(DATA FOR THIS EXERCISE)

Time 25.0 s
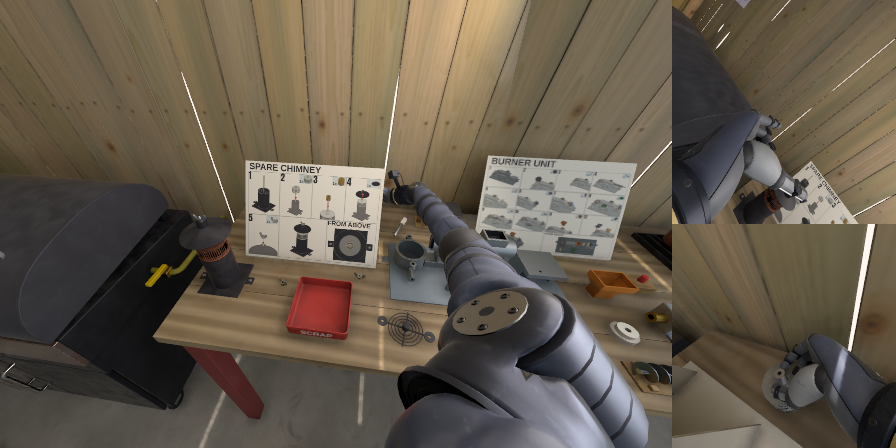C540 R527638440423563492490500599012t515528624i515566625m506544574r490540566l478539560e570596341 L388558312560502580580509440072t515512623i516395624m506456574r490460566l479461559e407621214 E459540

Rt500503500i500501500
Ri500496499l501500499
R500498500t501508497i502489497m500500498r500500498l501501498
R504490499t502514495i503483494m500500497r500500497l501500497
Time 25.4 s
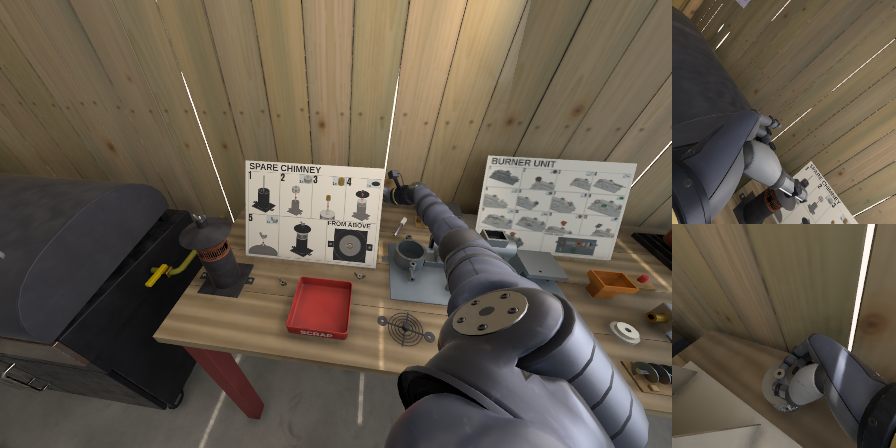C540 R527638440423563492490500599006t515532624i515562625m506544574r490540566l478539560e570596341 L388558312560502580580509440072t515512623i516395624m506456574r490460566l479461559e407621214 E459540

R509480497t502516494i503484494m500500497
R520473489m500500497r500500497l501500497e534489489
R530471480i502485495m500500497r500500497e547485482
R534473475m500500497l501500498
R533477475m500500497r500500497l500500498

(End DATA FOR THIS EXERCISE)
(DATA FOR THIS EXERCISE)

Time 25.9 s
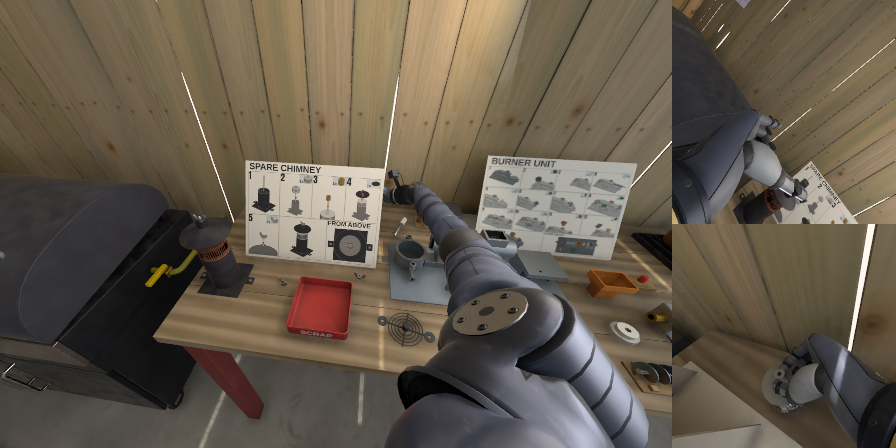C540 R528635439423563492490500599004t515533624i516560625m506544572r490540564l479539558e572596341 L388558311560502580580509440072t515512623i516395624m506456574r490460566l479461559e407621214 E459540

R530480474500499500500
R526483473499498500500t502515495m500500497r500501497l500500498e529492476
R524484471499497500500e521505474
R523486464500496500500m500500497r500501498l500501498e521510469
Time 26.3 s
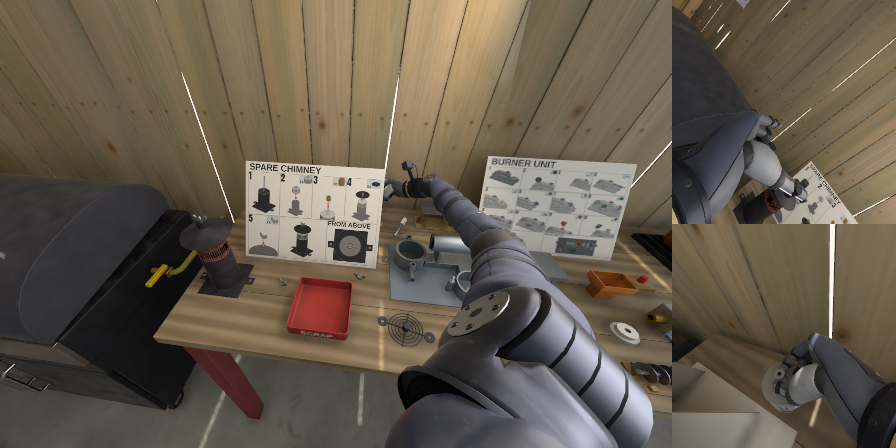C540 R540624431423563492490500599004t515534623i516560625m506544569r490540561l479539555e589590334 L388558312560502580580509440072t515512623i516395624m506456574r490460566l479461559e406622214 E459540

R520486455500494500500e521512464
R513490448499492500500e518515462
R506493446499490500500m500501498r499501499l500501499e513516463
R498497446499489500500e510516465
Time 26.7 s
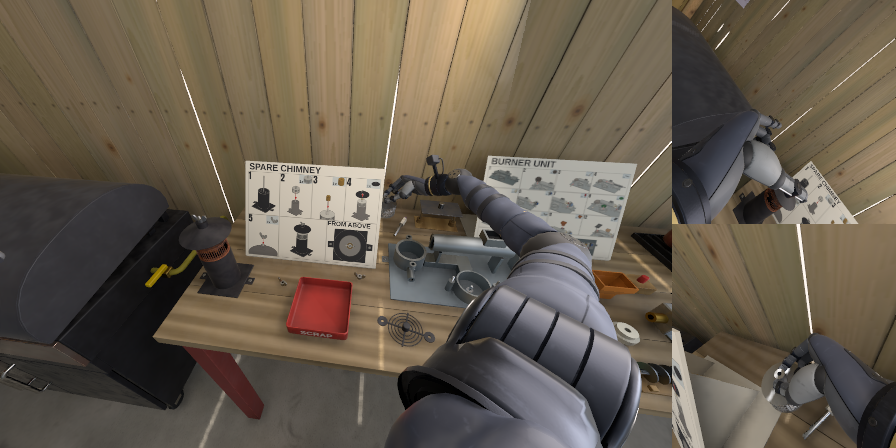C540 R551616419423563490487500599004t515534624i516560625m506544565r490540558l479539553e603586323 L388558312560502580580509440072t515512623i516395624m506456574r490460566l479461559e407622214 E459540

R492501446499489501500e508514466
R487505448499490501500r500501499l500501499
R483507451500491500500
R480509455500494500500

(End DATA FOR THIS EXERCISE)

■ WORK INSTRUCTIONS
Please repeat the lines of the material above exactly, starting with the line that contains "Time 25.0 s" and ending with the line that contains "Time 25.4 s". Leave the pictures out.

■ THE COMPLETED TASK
Time 25.0 s
C540 R527638440423563492490500599012t515528624i515566625m506544574r490540566l478539560e570596341 L388558312560502580580509440072t515512623i516395624m506456574r490460566l479461559e407621214 E459540

Rt500503500i500501500
Ri500496499l501500499
R500498500t501508497i502489497m500500498r500500498l501501498
R504490499t502514495i503483494m500500497r500500497l501500497
Time 25.4 s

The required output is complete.